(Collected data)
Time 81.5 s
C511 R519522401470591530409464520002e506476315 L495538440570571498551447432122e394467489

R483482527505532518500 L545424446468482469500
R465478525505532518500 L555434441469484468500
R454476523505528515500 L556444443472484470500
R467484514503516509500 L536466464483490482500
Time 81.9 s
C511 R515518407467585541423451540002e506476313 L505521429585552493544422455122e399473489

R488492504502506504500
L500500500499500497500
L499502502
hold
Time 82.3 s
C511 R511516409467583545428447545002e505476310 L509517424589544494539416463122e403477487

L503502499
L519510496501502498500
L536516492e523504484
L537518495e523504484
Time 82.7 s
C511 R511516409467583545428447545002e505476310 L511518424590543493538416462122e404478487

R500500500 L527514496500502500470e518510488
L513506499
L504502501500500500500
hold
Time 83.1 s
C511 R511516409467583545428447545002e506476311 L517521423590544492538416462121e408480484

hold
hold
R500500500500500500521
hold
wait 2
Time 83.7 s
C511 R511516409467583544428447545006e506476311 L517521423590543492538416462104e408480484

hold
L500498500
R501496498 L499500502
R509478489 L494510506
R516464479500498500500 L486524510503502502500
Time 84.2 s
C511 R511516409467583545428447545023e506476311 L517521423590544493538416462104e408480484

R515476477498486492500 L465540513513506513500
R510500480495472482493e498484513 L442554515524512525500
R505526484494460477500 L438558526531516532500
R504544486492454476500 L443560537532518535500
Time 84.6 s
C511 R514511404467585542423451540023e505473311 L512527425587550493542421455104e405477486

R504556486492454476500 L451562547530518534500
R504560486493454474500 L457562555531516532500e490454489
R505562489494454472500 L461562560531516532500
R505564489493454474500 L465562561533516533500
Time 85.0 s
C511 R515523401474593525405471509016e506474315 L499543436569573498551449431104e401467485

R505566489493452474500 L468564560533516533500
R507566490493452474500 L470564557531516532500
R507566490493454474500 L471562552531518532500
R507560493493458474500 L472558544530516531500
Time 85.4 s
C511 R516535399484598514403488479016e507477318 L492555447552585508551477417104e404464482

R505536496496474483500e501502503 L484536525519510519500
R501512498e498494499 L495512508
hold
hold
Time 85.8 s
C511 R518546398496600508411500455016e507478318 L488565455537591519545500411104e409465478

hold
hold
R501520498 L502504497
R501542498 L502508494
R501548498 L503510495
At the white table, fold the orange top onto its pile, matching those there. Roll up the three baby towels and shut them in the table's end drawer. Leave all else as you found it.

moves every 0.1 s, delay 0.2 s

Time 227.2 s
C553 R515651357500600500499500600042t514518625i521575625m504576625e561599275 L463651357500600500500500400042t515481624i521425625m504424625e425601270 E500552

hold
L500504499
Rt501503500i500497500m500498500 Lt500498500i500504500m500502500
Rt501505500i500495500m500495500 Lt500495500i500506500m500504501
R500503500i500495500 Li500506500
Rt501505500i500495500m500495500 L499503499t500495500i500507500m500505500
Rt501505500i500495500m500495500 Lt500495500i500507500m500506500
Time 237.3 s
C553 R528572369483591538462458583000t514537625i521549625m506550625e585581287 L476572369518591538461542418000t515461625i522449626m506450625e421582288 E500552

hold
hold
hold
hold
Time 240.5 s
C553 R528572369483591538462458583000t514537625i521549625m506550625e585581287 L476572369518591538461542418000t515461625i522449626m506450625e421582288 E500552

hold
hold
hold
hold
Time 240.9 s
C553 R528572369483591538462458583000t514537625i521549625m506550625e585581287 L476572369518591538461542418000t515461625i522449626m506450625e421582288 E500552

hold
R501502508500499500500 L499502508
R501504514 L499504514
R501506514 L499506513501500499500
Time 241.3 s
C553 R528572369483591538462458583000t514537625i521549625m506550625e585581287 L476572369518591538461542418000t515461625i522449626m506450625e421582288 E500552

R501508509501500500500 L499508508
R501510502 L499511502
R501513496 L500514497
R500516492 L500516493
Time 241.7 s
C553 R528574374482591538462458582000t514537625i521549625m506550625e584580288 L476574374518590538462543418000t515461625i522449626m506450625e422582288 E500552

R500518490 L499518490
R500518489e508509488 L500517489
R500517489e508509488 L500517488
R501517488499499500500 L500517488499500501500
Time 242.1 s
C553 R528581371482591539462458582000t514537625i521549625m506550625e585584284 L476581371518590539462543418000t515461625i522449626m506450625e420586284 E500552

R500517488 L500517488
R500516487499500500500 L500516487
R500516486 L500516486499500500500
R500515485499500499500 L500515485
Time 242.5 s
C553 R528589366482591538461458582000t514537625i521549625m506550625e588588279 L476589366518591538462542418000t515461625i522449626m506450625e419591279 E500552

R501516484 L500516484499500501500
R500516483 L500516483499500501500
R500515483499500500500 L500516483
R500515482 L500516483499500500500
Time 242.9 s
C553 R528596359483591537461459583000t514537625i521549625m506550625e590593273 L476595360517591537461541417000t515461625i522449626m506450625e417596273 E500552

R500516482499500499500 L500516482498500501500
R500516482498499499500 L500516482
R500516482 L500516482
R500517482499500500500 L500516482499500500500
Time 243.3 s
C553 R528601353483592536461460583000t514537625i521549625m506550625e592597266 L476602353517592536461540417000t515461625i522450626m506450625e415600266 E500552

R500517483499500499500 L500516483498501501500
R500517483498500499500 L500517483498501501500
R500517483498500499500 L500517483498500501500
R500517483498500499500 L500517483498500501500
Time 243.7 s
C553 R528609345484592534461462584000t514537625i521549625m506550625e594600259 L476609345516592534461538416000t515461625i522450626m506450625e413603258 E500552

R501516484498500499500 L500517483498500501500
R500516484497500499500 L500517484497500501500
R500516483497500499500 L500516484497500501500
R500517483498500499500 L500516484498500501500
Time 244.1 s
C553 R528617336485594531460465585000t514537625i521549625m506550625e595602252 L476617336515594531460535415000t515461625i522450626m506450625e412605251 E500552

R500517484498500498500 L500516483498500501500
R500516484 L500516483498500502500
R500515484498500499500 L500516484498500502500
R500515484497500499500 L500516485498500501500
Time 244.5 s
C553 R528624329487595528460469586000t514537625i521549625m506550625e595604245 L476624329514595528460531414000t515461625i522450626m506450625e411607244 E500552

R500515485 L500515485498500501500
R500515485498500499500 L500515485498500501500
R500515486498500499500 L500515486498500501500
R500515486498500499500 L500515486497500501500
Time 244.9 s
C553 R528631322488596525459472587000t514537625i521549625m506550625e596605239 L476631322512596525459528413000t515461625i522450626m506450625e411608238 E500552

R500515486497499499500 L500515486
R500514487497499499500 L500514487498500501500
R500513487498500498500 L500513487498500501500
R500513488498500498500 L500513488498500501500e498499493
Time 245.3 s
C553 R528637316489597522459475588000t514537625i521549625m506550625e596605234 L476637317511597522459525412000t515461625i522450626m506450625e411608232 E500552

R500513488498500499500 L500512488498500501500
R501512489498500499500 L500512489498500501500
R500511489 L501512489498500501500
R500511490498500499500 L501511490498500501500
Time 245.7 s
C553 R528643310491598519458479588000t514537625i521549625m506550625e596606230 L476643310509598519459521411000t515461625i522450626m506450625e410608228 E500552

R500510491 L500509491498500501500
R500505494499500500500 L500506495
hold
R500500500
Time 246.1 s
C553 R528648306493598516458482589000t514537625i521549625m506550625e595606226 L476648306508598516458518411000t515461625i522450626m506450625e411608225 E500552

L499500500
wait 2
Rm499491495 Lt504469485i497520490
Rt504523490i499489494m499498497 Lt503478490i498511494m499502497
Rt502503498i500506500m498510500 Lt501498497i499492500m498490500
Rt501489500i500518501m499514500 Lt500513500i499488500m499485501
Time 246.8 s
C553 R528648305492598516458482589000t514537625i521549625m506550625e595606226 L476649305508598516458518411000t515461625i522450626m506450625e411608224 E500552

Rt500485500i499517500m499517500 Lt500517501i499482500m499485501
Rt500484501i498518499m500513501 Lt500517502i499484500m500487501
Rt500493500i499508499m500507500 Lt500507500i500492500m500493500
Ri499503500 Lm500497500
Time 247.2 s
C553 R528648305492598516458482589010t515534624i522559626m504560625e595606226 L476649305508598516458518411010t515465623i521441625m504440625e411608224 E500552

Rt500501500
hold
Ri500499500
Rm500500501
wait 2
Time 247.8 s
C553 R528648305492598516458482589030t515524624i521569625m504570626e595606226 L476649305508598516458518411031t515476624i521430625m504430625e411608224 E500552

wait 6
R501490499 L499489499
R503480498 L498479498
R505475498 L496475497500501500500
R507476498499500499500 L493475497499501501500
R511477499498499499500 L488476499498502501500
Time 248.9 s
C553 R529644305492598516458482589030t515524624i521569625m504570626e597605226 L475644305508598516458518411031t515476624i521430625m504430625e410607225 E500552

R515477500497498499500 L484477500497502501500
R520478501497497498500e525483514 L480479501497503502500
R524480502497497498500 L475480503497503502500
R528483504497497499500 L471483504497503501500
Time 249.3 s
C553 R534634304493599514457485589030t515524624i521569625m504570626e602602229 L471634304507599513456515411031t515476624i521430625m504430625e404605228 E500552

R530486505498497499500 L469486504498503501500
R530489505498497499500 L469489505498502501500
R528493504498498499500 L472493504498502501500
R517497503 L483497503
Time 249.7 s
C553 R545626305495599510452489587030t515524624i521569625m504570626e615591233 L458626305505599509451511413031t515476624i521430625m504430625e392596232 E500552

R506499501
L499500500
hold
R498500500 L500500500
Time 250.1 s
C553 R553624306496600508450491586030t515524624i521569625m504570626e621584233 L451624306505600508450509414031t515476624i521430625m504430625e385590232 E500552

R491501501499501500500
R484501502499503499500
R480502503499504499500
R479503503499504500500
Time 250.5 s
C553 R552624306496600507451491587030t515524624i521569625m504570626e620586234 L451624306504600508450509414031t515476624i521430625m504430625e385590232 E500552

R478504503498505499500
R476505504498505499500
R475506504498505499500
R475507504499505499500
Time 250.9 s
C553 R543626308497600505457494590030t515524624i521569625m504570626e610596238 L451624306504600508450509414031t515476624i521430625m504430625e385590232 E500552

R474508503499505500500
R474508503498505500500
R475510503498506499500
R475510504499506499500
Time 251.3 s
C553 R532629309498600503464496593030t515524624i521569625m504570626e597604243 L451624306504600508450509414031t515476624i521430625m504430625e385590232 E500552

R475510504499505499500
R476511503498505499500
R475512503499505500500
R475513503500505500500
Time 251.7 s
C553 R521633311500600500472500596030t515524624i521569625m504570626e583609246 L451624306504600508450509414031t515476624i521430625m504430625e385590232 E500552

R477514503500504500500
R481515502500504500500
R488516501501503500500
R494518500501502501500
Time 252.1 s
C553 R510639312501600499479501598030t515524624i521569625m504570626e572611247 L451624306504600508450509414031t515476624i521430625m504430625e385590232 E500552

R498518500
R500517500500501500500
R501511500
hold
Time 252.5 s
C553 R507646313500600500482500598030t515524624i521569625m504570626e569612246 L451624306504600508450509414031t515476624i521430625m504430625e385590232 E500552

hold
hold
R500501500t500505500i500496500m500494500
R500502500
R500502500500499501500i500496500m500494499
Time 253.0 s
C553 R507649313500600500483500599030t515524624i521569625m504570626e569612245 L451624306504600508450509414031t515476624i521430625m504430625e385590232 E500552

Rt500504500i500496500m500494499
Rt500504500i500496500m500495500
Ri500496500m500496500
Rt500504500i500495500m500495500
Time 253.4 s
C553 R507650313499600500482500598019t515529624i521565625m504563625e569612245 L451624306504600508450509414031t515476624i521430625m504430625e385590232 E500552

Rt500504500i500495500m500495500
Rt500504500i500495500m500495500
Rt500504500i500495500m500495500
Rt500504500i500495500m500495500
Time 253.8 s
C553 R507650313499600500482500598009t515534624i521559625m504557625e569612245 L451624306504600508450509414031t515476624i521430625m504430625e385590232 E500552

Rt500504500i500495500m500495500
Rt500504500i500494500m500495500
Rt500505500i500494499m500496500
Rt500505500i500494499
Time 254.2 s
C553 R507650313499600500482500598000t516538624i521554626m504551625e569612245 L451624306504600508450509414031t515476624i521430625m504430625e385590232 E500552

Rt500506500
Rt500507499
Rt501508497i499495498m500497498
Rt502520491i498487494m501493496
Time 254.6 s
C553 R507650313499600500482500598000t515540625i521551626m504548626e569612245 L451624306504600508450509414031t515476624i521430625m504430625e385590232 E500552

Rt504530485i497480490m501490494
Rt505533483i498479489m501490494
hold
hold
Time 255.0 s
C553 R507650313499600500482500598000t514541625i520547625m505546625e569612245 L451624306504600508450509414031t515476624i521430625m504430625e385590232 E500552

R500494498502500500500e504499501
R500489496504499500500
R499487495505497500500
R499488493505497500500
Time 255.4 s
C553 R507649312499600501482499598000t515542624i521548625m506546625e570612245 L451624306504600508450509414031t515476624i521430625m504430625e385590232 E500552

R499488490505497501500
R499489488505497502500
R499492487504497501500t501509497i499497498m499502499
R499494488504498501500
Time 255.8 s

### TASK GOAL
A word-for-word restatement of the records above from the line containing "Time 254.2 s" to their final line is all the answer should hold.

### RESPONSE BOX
Time 254.2 s
C553 R507650313499600500482500598000t516538624i521554626m504551625e569612245 L451624306504600508450509414031t515476624i521430625m504430625e385590232 E500552

Rt500506500
Rt500507499
Rt501508497i499495498m500497498
Rt502520491i498487494m501493496
Time 254.6 s
C553 R507650313499600500482500598000t515540625i521551626m504548626e569612245 L451624306504600508450509414031t515476624i521430625m504430625e385590232 E500552

Rt504530485i497480490m501490494
Rt505533483i498479489m501490494
hold
hold
Time 255.0 s
C553 R507650313499600500482500598000t514541625i520547625m505546625e569612245 L451624306504600508450509414031t515476624i521430625m504430625e385590232 E500552

R500494498502500500500e504499501
R500489496504499500500
R499487495505497500500
R499488493505497500500
Time 255.4 s
C553 R507649312499600501482499598000t515542624i521548625m506546625e570612245 L451624306504600508450509414031t515476624i521430625m504430625e385590232 E500552

R499488490505497501500
R499489488505497502500
R499492487504497501500t501509497i499497498m499502499
R499494488504498501500
Time 255.8 s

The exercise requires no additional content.